Over time at VCC, he has become a reliable team member and a leader among his peers.

“Cordoviz was like a mentor to me when I first came to VCC and I feel like I can say that on behalf of everyone who works with him here,” said Information Systems Technician 3rd Class Ashley Schwieterman. “He has played a huge role in training all new limited duty sailors on base security, making sure everyone is knowledgeable on facility guest access forms, forms house guest and 3-day vehicle passes. The VCC works well today thanks to the participation and dedication of Cordoviz. He is definitely going to go far in his career in the Navy and we are all looking forward to seeing what he accomplishes as an MC.

His time at the Control Center gave him time to go through the citizenship process and supported him in his quest to become an MC.

“I was really grateful for the flexibility in my leadership and support for my efforts,” Cordoviz said. “They even allowed me to get hands-on training with CFAY’s MCs.”

Once naturalized, he approached his career adviser, who then contacted MC1 Kaleb Sarten, production manager in CFAY’s public affairs office.

“The career counselor contacted me and let me know there was a Marine interested in hitting MC,” Sarten said. “I told him to send it, and I would help him out and answer any questions he had.
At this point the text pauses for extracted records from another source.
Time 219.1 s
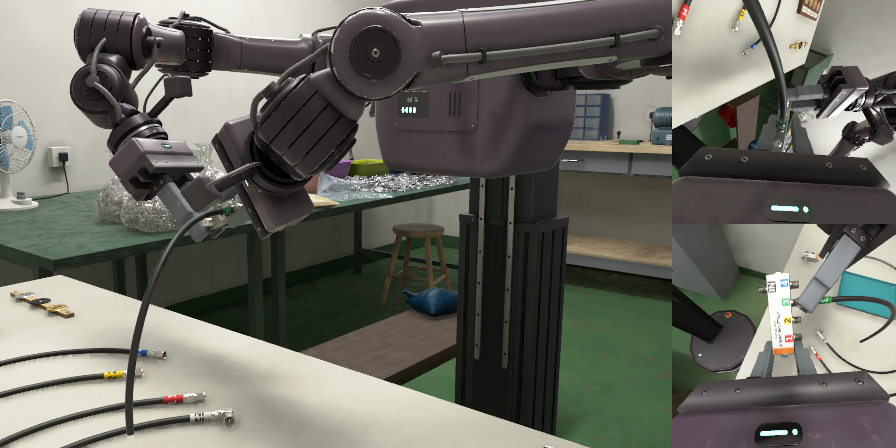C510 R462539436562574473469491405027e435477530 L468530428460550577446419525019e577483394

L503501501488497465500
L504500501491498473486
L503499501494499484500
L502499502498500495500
We found he needed a portfolio, so I gave him some homework to help him achieve his goals. The rest was him.

Sarten along with the rest of the AP office, took Cordoviz under his wing and hosted the formation. He soon began producing material that helped him build his portfolio.

“I was able to go out and document events, participate in video projects, and use what I learned with graphics,” Cordoviz said. “What really caught the eye was the graphic I made for Pride Month. A lot of people complimented me on it.”

As he continued to balance his work at the VCC and the CFAY public affairs office, he reached out to MC1 Jeanette Mullinax.

“We originally met in Japan at the PACT Rodeo when I came to Japan,” Mullinax said. “He later asked for help in the process and sent me his portfolio. After reviewing it, I was blown away and immediately forwarded it through the proper channels. After reviewing it , they determined that he was someone we really needed in the MC community.”

Mullinax routed it, which ultimately led to Cordoviz being recommended to the MC community. After a long process and many setbacks, Cordoviz was finally able to secure his goal. Her journey is an inspiration to many who have the same hopes and dreams of finding a community that matches the same passions.

“Becoming an MC is what excites me and I love doing it,” Cordoviz said. “As an MC you can tell other people’s stories, there is no other job like this.”